Not Rhode Island born nor Rhode Island bred

Graphics by Elizabeth Wong. 

Students make Rhode Island home, despite distance

The University of Rhode Island’s student body is made up of 47 percent out-of-state students, making it a second home to students within the region and thousands of miles away alike.

Sophomore Finn Burge came to URI from Colorado, over 2,000 miles away from campus. Burge describes the decision to apply to URI as one made on a whim. He applied to a small number of schools, receiving acceptance to URI and a university in Montana.

“Montana was just too similar to Colorado and I didn’t really like it,” Burge said. “When I came here, it was super rainy out and kind of murky but I loved it. The atmosphere down here felt way better than something like Montana. The big reason that I moved and made the difference was because I wanted something that was really different from where I grew up.”
On that same rainy day, Burge and his mother put down his deposit and enrolled him at URI. According to Burge, he had known that this was the right place for him instantly.

Sophomore Glynnis Boyce had a different experience; she came from Nashville, Tennessee and never toured the campus.
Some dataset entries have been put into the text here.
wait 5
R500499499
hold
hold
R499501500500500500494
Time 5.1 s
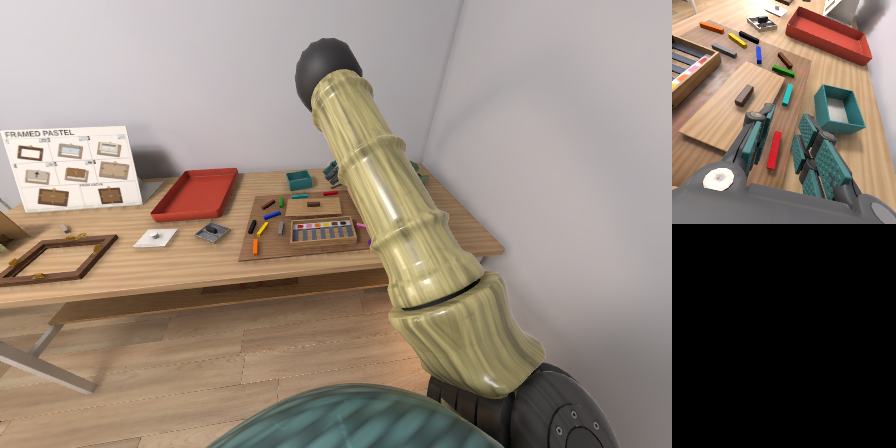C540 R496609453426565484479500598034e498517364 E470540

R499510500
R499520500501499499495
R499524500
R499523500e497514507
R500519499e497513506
She also missed orientation, meaning that the first time she ever set foot on campus at URI was when she was moving into her freshman dorm.

“When I got here it was a lot because it was my first [time] seeing it and it was really hot and I found out there was no air conditioning and it was insane,” Boyce said. “Everywhere has air conditioning in the South, I was very confused. It was a very different environment from what I was used to.”

Boyce, a marine biology major, had a teacher in a marine sciences course she took during her senior year of high school who had graduated from URI with a degree in marine biology. When she started looking at schools with her major, her teacher suggested URI. 

The marine biology program, combined with the scholarship she was given from the University, led Boyce here, to a state that she wasn’t even entirely sure of where it was in New England. According to Boyce, when she tells people at home about URI, she is met with confusion and the assumption that she’s talking about Long Island. 

“Everyone in my family has gone to college in Tennessee if they’ve gone to college,” Boyce said. “It was kind of expected for me to go there and I looked at other southern schools, but I didn’t let where the school was limit me when I was deciding where I wanted to go.”
While both Boyce and Burge admit that they don’t feel much homesickness during the school year, there are still the challenges that come with being an out-of-state student so far from home.

With the majority of the student body being in-state, they’ve noticed that their peers often go home on weekends to do laundry, get a home-cooked meal and see their family. This is not a privilege available to Boyce and Burge, who sometimes can’t even go home for long weekends or breaks. Luckily for them, they’ve both made friends they can stay with for the times they’re unable to stay on campus. Burge, however, has been on campus during some of these breaks when everyone else goes home.

The campus just totally drains and it’s totally dead,” he said. “It’s just very lonely when there’s no one on campus and you really have nowhere to go. You really feel the isolation around you.”

That isolation and loneliness was something Burge faced more often during his freshman year, but now having a car on campus, he’s able to leave when it starts to feel too confining. He enjoys going to Narragansett and exploring locally, not missing Colorado much, but still the  family and friends he left behind.

For Boyce, she finds she mostly misses southern cuisine and home-cooked meals, not available while at school. When she does get homesick, she feels better through cooking foods that remind her of Tennessee roots.